Dr. Pei Sun (Tsinghua University)
Title: Influence of Simple Action on Subsequent Manual and Ocular Responses
Abstract: Recent investigations into how action affects perception have revealed an interesting ‘action effect’—that is, simply acting upon an object enhances its processing in subsequent tasks. The previous studies, however, relied only on manual responses, allowing an alternative stimulus-response binding account of the effect. The current study examined whether the action effect occurs in the presence of changes in response modalities. In the experiment, participants completed a modified action effect paradigm, in which they first produced an arbitrary manual response to a shape and then performed a visual search task in which the previous shape was either a valid or invalid cue—responding with a manual or saccadic response. In line with previous studies, the visual search was faster when the shape was a valid cue but only if the shape had been acted upon. Critically, this action effect emerged similarly in both the manual and ocular response conditions, thus ruled out the stimulus response binding account. In the following experiments, the nature of this action effect was further investigated from the perspectives of attention and working memory.
Dr. Masataka Watanabe (The University of Tokyo)

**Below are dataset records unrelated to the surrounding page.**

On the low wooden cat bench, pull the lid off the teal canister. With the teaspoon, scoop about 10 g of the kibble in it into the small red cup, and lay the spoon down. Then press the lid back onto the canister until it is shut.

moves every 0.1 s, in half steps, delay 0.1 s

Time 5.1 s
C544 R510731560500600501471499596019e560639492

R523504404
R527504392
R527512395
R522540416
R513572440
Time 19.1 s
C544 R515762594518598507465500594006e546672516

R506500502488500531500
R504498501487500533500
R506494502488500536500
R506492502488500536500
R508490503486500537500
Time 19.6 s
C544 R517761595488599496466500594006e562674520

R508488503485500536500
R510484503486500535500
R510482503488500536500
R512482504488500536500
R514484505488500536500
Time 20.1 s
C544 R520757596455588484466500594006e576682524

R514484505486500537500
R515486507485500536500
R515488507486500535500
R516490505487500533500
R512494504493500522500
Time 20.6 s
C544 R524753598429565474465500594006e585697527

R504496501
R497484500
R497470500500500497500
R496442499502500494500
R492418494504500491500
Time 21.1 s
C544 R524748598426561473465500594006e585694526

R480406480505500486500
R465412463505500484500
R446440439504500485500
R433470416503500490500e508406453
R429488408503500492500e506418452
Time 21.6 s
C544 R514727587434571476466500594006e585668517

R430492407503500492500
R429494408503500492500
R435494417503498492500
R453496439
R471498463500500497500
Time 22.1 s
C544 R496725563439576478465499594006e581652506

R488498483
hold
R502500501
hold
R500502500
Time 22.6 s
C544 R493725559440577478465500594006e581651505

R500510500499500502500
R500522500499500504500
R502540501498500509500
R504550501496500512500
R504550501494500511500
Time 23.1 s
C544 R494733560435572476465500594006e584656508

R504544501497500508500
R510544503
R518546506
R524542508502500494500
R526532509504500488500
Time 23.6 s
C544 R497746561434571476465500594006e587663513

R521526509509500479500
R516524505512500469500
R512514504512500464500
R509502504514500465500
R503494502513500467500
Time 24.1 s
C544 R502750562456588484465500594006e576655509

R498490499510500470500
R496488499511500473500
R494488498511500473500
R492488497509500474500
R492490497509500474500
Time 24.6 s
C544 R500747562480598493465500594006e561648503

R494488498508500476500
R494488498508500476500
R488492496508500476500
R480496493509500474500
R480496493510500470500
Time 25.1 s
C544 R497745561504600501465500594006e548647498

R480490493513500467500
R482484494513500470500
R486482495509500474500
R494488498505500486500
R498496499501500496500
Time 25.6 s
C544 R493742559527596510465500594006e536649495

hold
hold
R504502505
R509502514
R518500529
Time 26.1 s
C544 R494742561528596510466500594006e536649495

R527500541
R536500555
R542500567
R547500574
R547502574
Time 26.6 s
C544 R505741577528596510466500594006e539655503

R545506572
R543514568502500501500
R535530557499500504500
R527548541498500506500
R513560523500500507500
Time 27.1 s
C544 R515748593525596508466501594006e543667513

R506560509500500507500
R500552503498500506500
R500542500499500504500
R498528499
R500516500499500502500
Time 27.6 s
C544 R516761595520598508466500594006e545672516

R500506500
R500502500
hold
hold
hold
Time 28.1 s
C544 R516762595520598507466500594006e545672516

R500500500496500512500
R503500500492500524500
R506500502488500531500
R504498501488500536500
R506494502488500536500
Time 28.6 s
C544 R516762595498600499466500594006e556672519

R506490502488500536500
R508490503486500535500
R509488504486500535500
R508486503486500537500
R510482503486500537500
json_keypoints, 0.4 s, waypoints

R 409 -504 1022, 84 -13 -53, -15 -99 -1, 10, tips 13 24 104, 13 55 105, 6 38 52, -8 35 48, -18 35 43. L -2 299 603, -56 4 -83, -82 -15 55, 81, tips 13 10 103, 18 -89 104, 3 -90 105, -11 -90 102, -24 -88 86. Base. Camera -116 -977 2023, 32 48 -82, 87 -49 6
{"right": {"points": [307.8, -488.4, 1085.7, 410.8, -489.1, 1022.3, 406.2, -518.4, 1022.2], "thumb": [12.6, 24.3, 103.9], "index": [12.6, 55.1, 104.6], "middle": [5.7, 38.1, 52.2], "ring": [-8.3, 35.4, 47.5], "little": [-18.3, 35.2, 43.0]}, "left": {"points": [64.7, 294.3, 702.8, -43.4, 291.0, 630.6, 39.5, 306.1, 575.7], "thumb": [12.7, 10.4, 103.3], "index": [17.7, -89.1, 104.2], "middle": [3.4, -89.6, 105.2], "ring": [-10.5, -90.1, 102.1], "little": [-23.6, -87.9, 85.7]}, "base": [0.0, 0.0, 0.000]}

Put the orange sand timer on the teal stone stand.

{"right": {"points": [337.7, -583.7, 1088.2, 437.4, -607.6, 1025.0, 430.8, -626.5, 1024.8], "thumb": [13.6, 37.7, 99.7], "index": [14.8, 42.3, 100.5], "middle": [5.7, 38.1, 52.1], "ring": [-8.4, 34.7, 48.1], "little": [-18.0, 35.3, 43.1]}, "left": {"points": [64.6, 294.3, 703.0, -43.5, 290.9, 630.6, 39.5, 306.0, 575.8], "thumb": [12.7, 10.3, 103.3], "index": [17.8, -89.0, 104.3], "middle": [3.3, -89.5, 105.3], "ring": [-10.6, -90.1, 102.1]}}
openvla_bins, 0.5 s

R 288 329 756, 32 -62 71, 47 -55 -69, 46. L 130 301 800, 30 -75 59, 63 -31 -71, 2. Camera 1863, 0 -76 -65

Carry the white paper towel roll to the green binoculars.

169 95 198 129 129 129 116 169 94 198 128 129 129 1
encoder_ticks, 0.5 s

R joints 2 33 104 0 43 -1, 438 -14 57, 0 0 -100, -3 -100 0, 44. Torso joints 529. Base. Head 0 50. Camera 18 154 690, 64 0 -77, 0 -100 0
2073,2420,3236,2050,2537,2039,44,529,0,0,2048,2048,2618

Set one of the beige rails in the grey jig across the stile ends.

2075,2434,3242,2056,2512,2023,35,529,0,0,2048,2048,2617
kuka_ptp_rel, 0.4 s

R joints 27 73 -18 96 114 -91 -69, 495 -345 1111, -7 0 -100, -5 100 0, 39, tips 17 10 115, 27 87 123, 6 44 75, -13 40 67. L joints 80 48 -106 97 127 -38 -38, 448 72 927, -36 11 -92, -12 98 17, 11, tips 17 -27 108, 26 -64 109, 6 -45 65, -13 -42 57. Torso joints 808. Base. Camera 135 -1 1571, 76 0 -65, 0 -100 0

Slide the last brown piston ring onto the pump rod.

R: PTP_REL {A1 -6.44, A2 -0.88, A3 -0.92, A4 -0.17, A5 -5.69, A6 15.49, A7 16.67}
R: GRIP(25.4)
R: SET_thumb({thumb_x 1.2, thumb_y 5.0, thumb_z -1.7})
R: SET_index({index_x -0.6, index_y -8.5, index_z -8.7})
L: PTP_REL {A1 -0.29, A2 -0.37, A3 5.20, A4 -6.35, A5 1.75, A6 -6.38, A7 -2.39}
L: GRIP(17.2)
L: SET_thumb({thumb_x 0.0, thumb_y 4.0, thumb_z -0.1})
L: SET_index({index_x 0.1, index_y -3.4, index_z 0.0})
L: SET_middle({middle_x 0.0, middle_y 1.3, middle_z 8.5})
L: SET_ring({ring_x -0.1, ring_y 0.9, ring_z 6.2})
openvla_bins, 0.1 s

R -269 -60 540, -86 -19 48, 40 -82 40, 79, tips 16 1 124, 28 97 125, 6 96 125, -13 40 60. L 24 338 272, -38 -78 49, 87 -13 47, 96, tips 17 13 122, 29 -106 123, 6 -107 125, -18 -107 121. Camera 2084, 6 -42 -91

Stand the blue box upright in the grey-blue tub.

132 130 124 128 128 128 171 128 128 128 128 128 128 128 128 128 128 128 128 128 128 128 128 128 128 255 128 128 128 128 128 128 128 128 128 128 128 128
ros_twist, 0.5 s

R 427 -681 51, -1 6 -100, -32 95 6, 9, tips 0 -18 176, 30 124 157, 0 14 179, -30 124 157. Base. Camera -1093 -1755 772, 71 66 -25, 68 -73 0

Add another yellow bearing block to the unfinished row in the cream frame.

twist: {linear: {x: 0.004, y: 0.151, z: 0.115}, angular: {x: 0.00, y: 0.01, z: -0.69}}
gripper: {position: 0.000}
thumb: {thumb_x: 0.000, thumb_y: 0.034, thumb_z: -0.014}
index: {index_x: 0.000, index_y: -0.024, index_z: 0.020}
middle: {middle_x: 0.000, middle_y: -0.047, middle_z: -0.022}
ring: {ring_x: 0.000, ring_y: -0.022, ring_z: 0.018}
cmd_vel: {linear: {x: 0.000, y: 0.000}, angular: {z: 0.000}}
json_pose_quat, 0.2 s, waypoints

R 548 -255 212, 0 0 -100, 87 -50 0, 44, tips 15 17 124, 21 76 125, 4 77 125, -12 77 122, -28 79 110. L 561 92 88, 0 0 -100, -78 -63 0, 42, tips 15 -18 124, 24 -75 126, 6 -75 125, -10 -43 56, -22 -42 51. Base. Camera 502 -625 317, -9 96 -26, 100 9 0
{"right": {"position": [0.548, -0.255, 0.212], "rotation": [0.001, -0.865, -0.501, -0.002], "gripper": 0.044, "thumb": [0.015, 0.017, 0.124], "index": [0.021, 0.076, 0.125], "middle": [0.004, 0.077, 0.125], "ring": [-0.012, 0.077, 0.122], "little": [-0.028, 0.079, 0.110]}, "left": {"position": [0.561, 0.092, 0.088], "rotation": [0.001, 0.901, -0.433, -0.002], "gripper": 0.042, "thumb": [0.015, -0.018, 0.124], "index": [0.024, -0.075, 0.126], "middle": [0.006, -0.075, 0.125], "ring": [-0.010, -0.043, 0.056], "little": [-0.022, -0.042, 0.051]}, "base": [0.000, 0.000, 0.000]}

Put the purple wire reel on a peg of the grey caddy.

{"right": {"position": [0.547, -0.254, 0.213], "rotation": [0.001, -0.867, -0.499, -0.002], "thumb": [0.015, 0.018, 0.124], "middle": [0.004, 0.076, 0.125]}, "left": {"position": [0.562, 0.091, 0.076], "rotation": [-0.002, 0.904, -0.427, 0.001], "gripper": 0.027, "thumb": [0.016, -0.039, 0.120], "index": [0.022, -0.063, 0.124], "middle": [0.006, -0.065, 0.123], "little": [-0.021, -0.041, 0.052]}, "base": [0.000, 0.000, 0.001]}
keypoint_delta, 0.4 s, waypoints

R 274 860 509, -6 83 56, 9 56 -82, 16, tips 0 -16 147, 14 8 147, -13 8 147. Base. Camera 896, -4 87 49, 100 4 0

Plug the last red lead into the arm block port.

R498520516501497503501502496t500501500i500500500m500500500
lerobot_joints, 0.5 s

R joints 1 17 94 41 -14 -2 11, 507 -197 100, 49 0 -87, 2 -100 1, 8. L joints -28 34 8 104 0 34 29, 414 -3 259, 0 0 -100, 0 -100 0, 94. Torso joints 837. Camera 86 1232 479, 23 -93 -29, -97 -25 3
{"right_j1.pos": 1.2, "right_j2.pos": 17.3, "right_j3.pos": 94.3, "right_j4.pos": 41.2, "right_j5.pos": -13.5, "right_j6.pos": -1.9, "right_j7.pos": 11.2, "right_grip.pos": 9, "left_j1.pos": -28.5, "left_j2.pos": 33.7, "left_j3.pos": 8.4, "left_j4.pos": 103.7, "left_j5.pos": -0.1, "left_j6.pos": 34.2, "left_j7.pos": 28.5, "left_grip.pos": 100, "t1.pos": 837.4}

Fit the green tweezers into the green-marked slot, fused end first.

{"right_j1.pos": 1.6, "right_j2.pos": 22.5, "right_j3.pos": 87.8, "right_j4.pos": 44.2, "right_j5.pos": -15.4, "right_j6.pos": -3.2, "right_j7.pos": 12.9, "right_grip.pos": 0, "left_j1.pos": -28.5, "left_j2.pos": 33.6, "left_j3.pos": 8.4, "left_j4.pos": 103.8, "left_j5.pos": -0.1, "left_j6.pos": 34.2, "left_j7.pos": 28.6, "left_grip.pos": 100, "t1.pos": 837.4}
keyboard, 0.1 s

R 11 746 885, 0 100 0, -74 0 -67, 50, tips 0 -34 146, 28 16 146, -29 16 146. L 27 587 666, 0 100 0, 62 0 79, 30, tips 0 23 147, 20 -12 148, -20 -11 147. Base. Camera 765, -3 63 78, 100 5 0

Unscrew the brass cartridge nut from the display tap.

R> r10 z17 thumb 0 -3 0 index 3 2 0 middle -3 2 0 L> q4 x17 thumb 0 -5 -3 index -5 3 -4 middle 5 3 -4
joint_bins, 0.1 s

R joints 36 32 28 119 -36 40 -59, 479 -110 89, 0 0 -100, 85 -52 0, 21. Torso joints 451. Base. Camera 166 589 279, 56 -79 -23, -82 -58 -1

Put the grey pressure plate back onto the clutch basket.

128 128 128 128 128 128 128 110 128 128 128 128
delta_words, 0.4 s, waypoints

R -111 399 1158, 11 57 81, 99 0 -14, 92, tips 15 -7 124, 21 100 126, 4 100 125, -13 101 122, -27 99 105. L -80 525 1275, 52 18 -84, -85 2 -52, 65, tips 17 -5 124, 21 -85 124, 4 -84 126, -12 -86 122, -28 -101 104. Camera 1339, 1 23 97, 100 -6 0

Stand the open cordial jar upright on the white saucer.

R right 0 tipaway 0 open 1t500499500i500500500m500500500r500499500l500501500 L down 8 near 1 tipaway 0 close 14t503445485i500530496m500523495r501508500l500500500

Title: Mouse primary visual cortex is not part of the reverberant neural circuitry critical for visual perception
Abstract: The primary visual cortex (V1) is the main source of visual input to downstream cortical areas; it is a long-standing question, however, whether V1 activity is critical for conscious visual perception. Previous studies have exploited visual illusions that render stimuli invisible, such as binocular rivalry (our own work that I will briefly introduce:) or backward masking, but have provided conflicting results. Moreover, in these paradigms, the role of a candidate area in visual perception was often based on correlations between its neural activity and subjective reports of visibility. Mere correlations, however, may reflect spurious relationships, and ultimate answers about an area’s contribution to perception will require methods demonstrating causality. Here we provide a causal test of V1’s role in perception by porting the backward masking paradigm to the mouse model, where we combine behavior, electrophysiology, and optogenetic manipulations of neural activity. We first demonstrate that the behavioral signatures of visual backward masking known from humans and non-human primate are also present in the mouse. We then characterize a prolonged response component of V1 neurons, which is indeed correlated with the mouse’s report of visibility. Despite this correlation, we find that this prolonged V1 response component is not causally linked to perception, because temporally precise suppression of it leaves behavioral performance fully intact. We conclude that V1 functions as an input source of visual information to later areas, but is not part of the circuitry critical for visual perception.
1. Crick, F. and C. Koch, Towards a neurobiological theory of consciousness. Seminars in Neuroscience Vol2, 1990: p. 263-275.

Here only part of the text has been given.